Par : Hugo Boivin, ostéopathe D.O.

Le Bromont Ultra 55 km (BU55) est une épreuve particulièrement exigeante, même si dans le cas de cette distance, les adeptes de très longues distances parlent de « court ultra ». Une course de cette distance peut mettre à rude épreuve l'ensemble des systèmes du corps, y compris le système musculo-squelettique, nerveux, digestif et circulatoire.

Après avoir accompli l'éprouvant BU55, j'ai ressenti des douleurs sur la face latérale du genou gauche, un endroit sensible qui subit une forte sollicitation, surtout lors des descentes. Voici comment on pourrait envisager de soulager ces symptômes et favoriser une récupération optimale.

Identifier la Cause des Douleurs

Les douleurs au genou, en particulier au niveau de l'articulation tibio-fibulaire supérieure, qu’on appelle tendinite du fascia-lata - également connue sous le nom de "syndrome de l'essuie-glace" - résulteraient souvent d'une surutilisation ds muscles et tendons de cette articulation. En trail running, les descentes exerceraient une pression intense sur les articulations en raison des impacts répétés, accentuée par le fait que lors de la pose du pied en descente, "on chute d'une plus grande hauteur". Cette sollicitation intense ajouterait une contrainte importante sur le tendon du tenseur du fascia-lata, ainsi que les fibres musculaires des quadriceps travaillant de manière excentrique. Ces contractions musculaires sont essentielles pour atténuer les forces, en réduisant la vitesse de descente du centre de gravité et en atténuant l'impact lors du contact du pied avec le sol.

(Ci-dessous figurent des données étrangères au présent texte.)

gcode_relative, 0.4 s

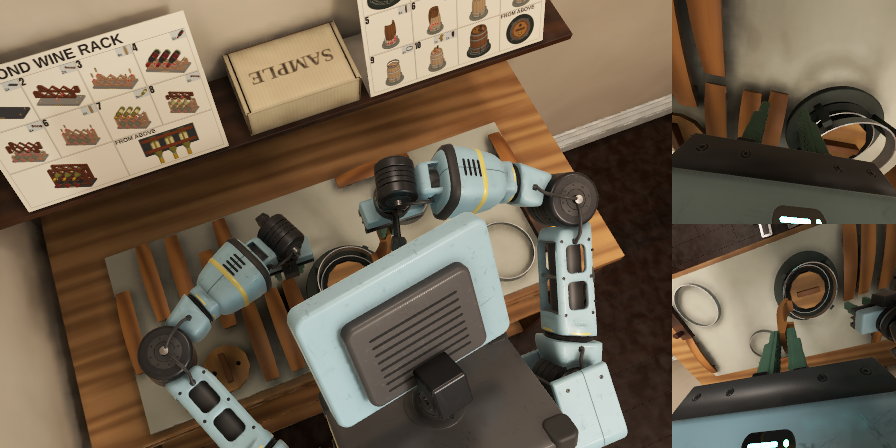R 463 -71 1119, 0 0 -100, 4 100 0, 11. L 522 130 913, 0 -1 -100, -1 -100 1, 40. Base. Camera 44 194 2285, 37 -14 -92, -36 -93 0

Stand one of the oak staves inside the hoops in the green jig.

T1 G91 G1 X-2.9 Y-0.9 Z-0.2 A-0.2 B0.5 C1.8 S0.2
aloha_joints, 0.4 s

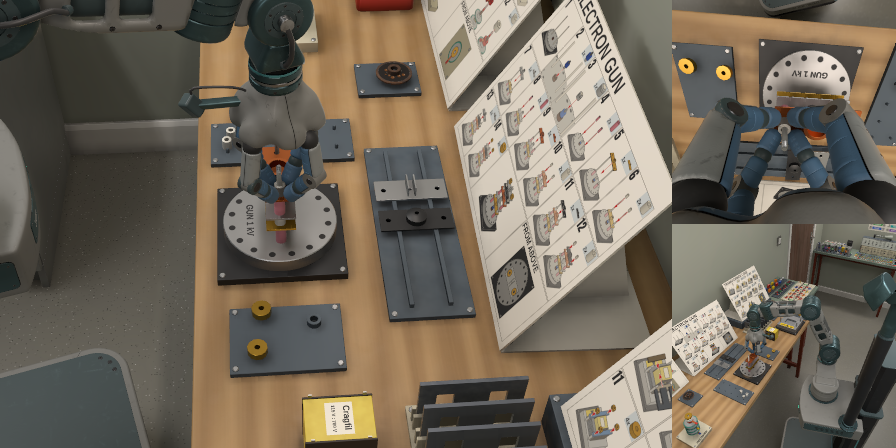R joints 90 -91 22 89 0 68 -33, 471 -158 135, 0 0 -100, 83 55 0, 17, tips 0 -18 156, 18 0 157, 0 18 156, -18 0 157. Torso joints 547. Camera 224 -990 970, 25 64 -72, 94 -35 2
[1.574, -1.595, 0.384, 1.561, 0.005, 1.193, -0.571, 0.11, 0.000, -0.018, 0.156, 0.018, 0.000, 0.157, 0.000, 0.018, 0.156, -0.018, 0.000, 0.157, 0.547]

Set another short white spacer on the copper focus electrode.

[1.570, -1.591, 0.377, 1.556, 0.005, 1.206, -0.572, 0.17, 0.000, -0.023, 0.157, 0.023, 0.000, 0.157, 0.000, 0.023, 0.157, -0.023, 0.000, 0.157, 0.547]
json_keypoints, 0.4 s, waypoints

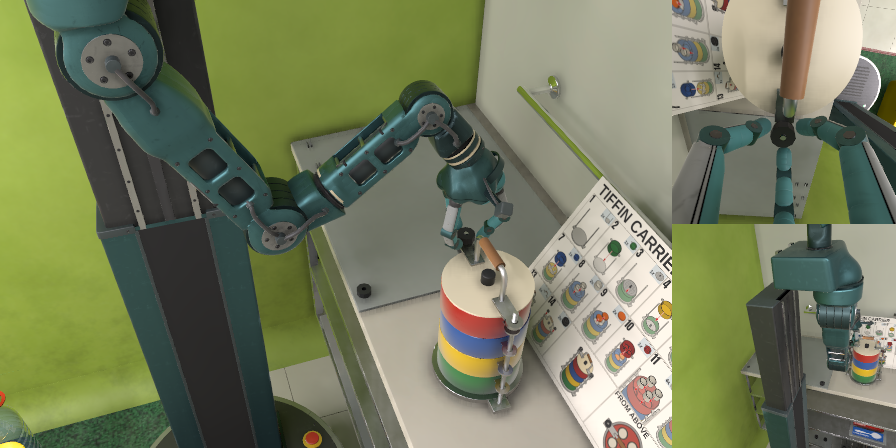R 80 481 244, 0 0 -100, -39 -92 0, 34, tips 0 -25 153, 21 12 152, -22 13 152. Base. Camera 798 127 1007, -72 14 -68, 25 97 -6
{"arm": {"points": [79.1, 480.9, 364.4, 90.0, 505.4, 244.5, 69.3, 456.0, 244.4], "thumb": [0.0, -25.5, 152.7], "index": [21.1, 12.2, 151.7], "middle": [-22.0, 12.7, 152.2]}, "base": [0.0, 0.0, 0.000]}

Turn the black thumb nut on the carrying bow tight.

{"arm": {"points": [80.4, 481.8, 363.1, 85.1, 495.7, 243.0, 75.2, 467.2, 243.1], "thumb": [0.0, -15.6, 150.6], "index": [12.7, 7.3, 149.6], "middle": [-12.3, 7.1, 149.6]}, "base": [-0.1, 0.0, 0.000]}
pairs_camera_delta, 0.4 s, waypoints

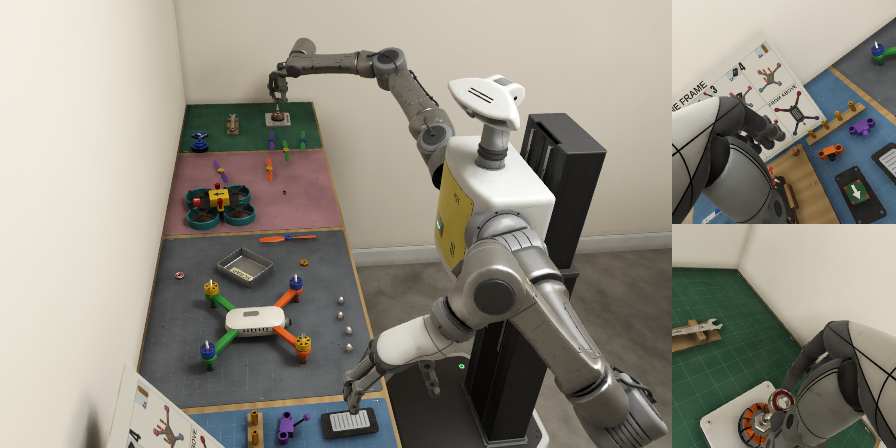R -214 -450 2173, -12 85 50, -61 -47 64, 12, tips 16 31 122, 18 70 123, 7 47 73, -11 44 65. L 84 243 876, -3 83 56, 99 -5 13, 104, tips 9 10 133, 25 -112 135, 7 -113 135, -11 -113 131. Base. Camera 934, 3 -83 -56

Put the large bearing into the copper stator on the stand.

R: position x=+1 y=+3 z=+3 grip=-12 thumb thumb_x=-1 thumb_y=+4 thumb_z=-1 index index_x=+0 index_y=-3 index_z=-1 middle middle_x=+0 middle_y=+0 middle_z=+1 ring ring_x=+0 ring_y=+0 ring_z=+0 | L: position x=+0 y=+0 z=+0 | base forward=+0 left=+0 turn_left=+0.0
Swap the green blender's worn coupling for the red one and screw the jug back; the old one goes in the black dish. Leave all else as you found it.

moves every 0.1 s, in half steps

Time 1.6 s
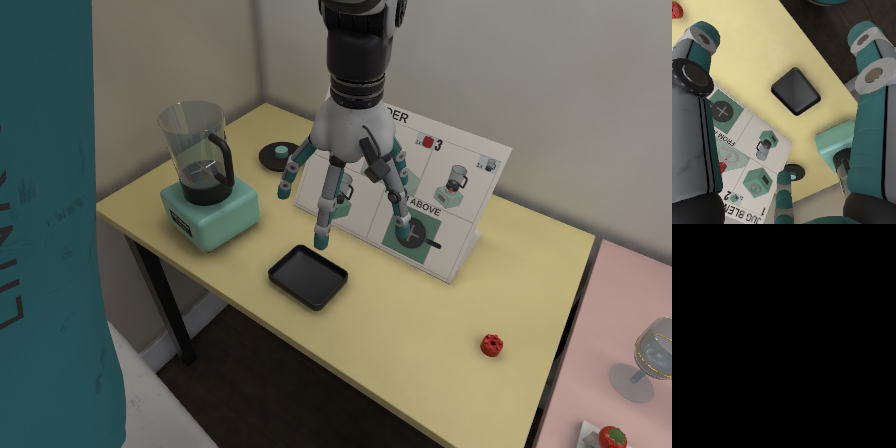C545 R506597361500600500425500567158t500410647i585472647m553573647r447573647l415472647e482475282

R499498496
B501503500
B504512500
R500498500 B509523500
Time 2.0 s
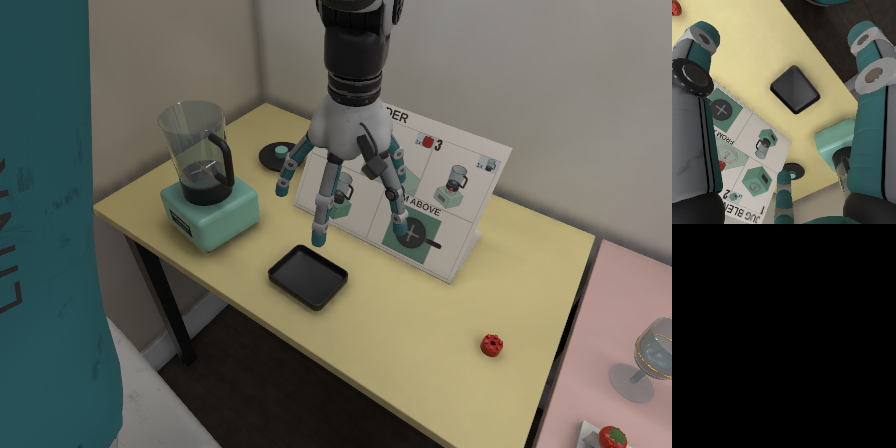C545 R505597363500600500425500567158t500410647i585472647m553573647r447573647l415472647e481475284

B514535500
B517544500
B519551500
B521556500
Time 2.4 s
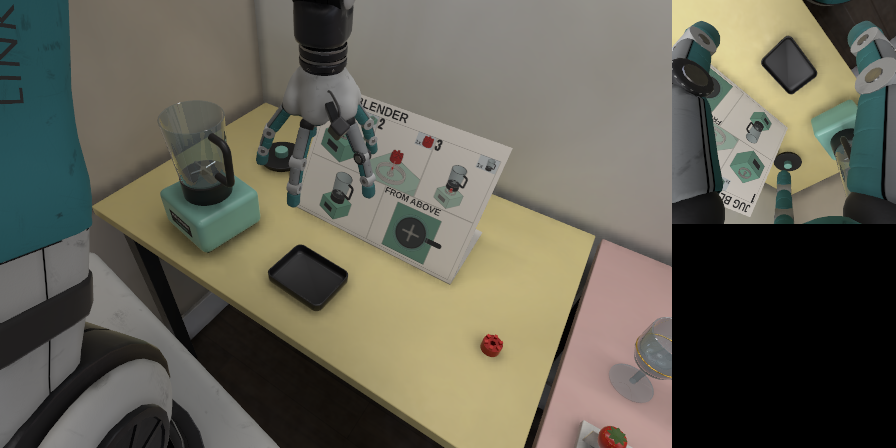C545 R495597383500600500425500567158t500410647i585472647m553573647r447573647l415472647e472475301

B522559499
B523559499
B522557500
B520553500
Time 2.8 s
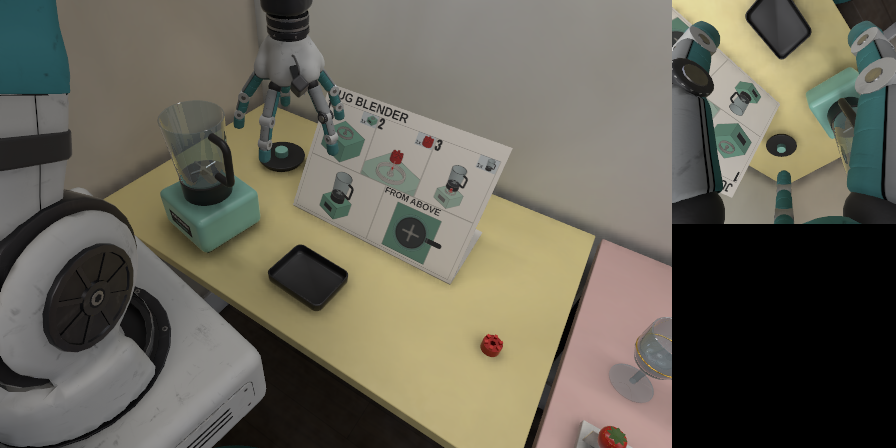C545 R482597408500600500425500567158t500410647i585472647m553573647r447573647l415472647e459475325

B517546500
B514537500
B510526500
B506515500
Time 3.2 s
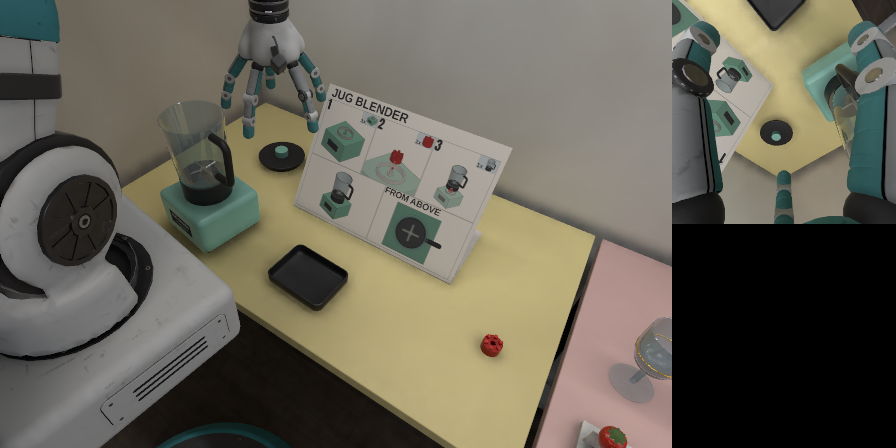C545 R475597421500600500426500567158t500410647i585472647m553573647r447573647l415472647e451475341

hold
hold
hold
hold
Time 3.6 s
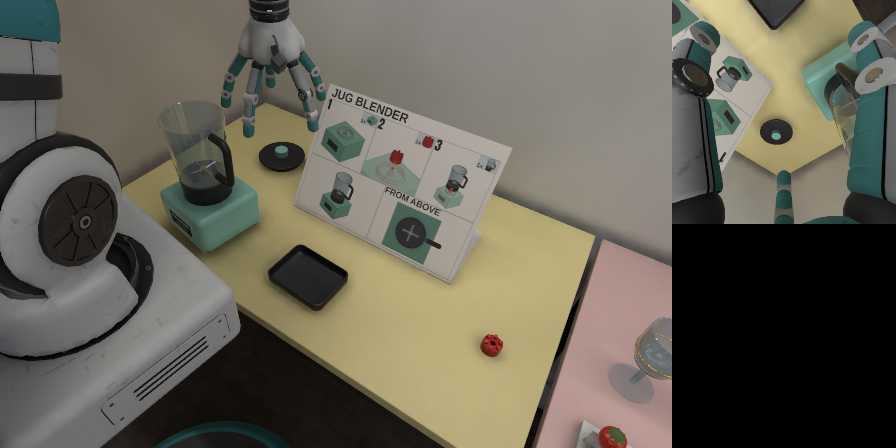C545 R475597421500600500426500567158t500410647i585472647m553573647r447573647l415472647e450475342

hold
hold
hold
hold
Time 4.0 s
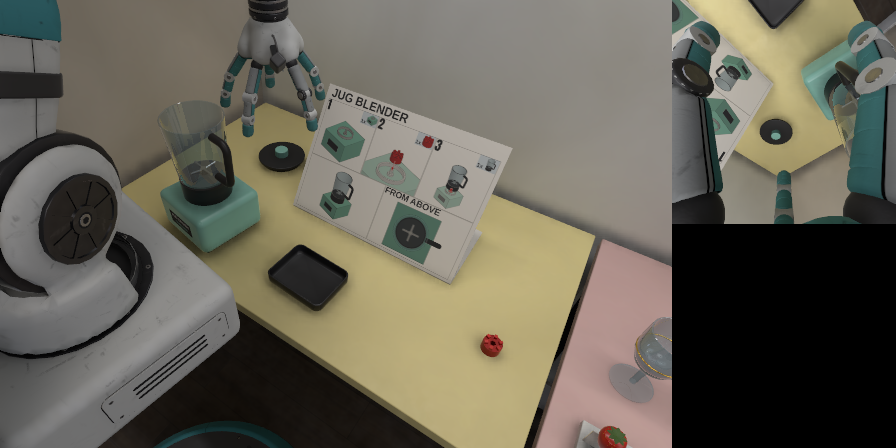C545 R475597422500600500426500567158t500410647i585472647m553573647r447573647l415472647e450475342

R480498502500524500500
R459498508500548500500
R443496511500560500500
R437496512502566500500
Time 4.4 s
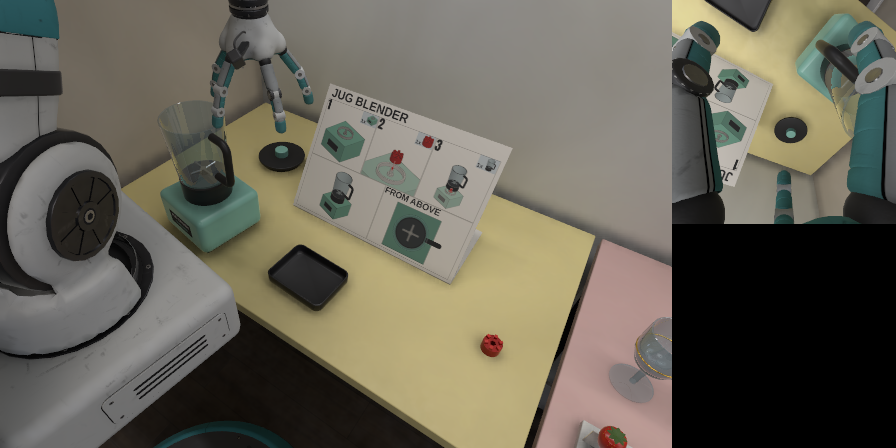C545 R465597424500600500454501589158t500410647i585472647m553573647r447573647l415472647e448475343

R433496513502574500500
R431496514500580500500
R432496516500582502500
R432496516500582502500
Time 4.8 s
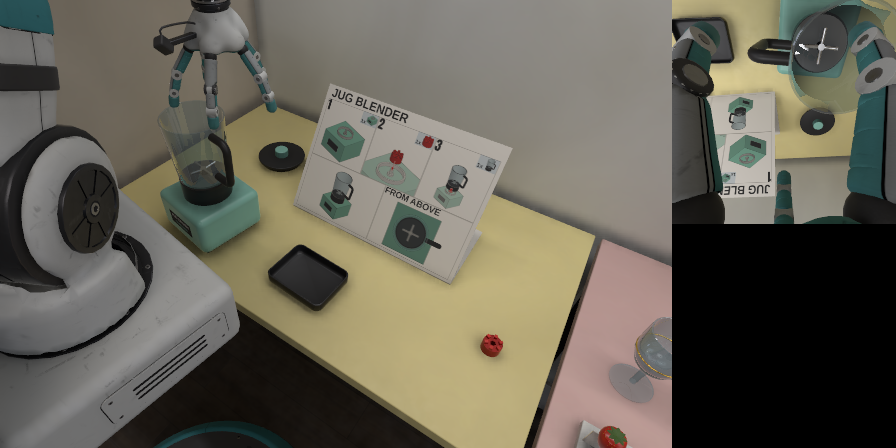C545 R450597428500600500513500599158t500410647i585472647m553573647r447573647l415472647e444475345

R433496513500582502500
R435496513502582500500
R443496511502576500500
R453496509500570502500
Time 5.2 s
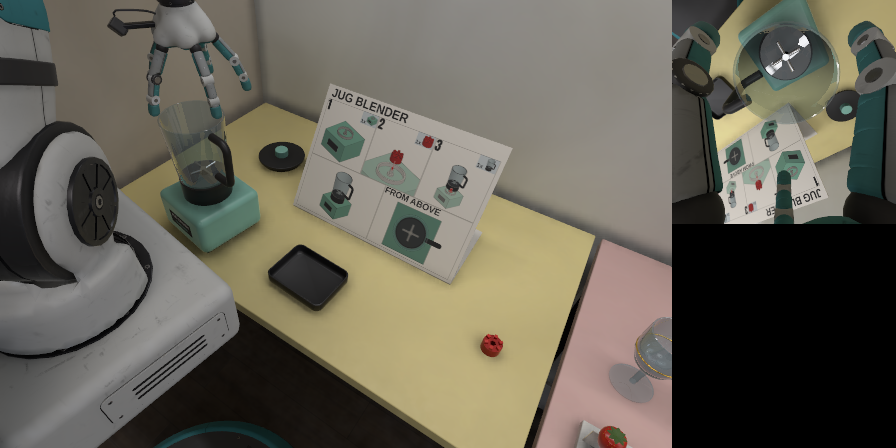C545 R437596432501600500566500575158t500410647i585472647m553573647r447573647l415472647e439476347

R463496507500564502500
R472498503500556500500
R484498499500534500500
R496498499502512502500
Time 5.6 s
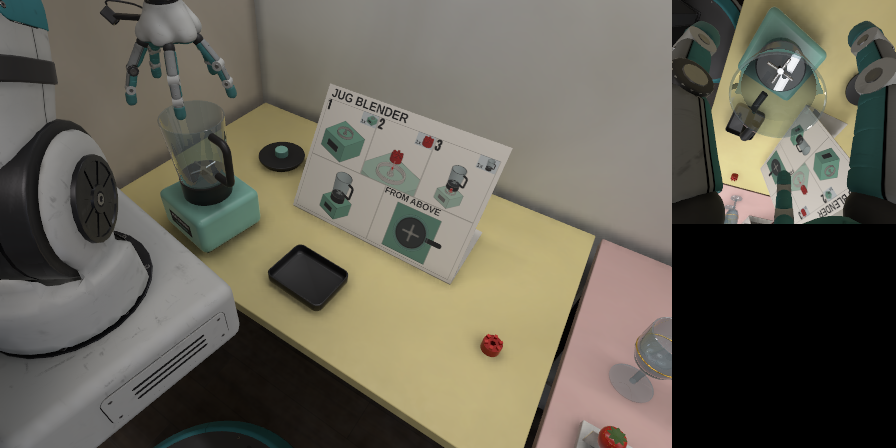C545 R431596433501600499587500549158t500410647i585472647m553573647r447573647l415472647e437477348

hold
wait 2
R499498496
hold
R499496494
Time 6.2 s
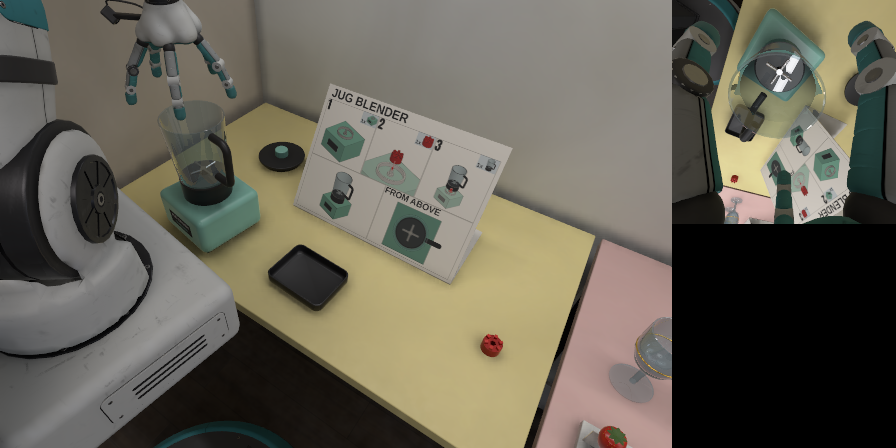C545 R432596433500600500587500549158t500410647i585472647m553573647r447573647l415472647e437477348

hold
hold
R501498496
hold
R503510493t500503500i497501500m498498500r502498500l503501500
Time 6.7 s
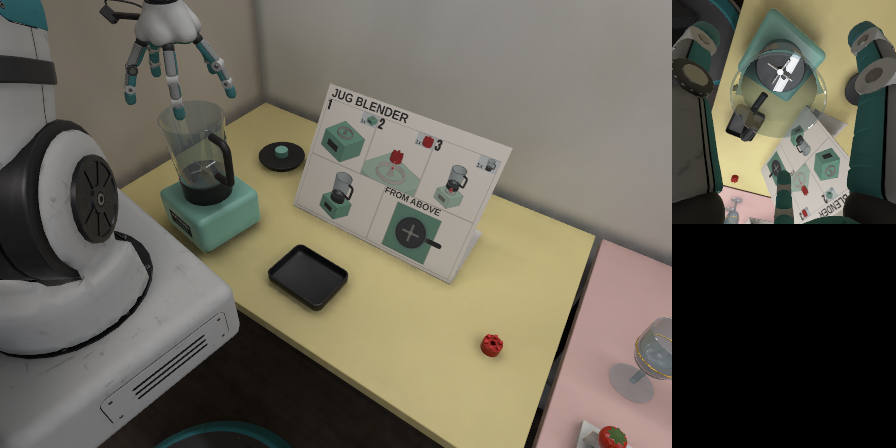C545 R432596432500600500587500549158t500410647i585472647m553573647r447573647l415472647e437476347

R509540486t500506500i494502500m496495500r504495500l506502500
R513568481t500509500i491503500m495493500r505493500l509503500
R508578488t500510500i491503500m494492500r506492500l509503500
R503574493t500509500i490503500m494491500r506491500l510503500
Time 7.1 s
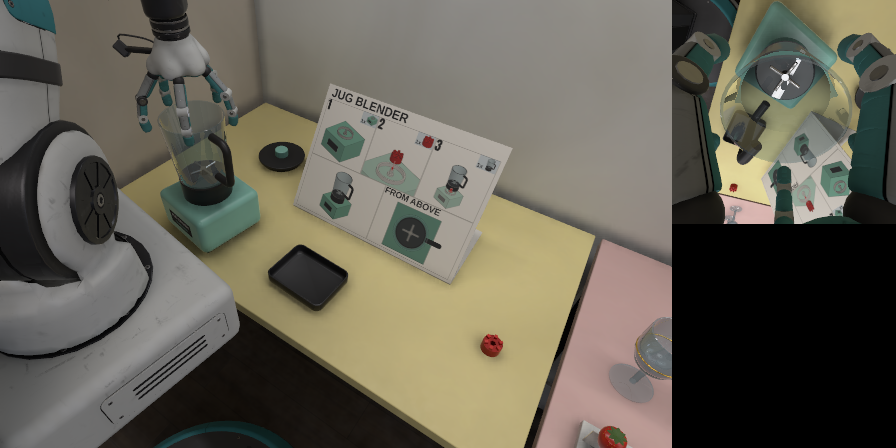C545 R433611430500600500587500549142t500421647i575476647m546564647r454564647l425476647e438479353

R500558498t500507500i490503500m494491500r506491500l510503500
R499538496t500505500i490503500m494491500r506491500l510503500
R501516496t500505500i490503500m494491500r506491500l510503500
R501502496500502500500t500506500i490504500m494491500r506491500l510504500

D'autres facteurs, tels que des lacunes posturales ou une technique de course inadéquate, pourraient également contribuer à l'apparition de ces douleurs. La jambe d’attaque, c’est-à-dire celle que le coureur privilégie afin de monter ou descendre un obstacle, peut sur cette distance expliquer la surcharge mécanique. Également, un volume excessif d'entraînement en termes de distance parcourue ou de nombre de séances par semaine, un passage trop soudain à une surface de course différente, ou la course sur un terrain vallonné peuvent tous avoir des impacts négatifs.

Face à de telles douleurs au genou, l'ostéopathe commencerait par évaluer les structures adjacentes, notamment la hanche, le bassin et la cheville. Ensuite, en approfondissant son analyse, il examinerait les restrictions présentes dans les chaînes physiologiques, y compris les structures viscérales. À partir des éléments qu’il aura mis en évidence, l’ostéopathe élaborera son plan de traitement.



L'Approche Ostéopathique

Principes Fondamentaux de l'Ostéopathie :

L'ostéopathe suivra les principes fondamentaux de l’ostéopathie tels qu'énoncés par le fondateur de l’ostéopathie, Andrew T. Still, et il est pertinent de les rappeler ici :

Approche Ostéopathique pour les Limitations Tissulaires au Genou :

Dans le contexte d'une douleur au genou, l'ostéopathe commence par aborder les limitations tissulaires en relâchant les tensions qui affectent l'ensemble des chaînes physiologiques préalablement identifiées. Ces manœuvres visent à réduire le stress mécanique sur la zone douloureuse, notamment en rétablissant l'amplitude de mouvement des articulations du genou.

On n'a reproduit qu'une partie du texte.